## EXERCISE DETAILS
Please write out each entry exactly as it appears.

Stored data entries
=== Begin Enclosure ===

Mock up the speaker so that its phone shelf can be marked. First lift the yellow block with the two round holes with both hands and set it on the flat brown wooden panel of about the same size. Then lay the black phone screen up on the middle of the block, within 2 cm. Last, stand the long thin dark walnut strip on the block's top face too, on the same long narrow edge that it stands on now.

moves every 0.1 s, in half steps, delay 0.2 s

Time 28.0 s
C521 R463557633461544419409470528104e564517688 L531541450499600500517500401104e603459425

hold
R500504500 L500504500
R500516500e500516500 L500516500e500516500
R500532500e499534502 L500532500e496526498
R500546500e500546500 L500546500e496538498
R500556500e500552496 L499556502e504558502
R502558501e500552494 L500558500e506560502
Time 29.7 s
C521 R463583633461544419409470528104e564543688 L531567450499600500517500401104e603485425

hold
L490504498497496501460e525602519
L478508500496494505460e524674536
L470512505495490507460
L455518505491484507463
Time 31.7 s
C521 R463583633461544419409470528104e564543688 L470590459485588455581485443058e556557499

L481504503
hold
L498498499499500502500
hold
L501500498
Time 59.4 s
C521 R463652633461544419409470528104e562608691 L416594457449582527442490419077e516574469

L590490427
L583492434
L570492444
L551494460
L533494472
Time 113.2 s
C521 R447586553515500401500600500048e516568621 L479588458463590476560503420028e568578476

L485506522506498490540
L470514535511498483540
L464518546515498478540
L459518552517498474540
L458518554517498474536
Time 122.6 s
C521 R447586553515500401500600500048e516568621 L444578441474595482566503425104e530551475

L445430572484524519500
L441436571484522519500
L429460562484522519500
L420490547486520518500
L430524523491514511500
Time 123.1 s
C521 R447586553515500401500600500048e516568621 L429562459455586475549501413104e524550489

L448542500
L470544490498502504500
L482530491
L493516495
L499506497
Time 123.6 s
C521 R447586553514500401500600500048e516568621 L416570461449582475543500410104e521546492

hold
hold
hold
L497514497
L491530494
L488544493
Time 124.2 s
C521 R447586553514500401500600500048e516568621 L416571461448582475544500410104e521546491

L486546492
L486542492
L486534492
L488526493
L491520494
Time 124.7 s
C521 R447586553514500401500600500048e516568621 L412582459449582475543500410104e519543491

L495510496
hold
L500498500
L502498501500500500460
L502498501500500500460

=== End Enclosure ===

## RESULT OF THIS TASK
Mock up the speaker so that its phone shelf can be marked. First lift the yellow block with the two round holes with both hands and set it on the flat brown wooden panel of about the same size. Then lay the black phone screen up on the middle of the block, within 2 cm. Last, stand the long thin dark walnut strip on the block's top face too, on the same long narrow edge that it stands on now.

moves every 0.1 s, in half steps, delay 0.2 s

Time 28.0 s
C521 R463557633461544419409470528104e564517688 L531541450499600500517500401104e603459425

hold
R500504500 L500504500
R500516500e500516500 L500516500e500516500
R500532500e499534502 L500532500e496526498
R500546500e500546500 L500546500e496538498
R500556500e500552496 L499556502e504558502
R502558501e500552494 L500558500e506560502
Time 29.7 s
C521 R463583633461544419409470528104e564543688 L531567450499600500517500401104e603485425

hold
L490504498497496501460e525602519
L478508500496494505460e524674536
L470512505495490507460
L455518505491484507463
Time 31.7 s
C521 R463583633461544419409470528104e564543688 L470590459485588455581485443058e556557499

L481504503
hold
L498498499499500502500
hold
L501500498
Time 59.4 s
C521 R463652633461544419409470528104e562608691 L416594457449582527442490419077e516574469

L590490427
L583492434
L570492444
L551494460
L533494472
Time 113.2 s
C521 R447586553515500401500600500048e516568621 L479588458463590476560503420028e568578476

L485506522506498490540
L470514535511498483540
L464518546515498478540
L459518552517498474540
L458518554517498474536
Time 122.6 s
C521 R447586553515500401500600500048e516568621 L444578441474595482566503425104e530551475

L445430572484524519500
L441436571484522519500
L429460562484522519500
L420490547486520518500
L430524523491514511500
Time 123.1 s
C521 R447586553515500401500600500048e516568621 L429562459455586475549501413104e524550489

L448542500
L470544490498502504500
L482530491
L493516495
L499506497
Time 123.6 s
C521 R447586553514500401500600500048e516568621 L416570461449582475543500410104e521546492

hold
hold
hold
L497514497
L491530494
L488544493
Time 124.2 s
C521 R447586553514500401500600500048e516568621 L416571461448582475544500410104e521546491

L486546492
L486542492
L486534492
L488526493
L491520494
Time 124.7 s
C521 R447586553514500401500600500048e516568621 L412582459449582475543500410104e519543491

L495510496
hold
L500498500
L502498501500500500460
L502498501500500500460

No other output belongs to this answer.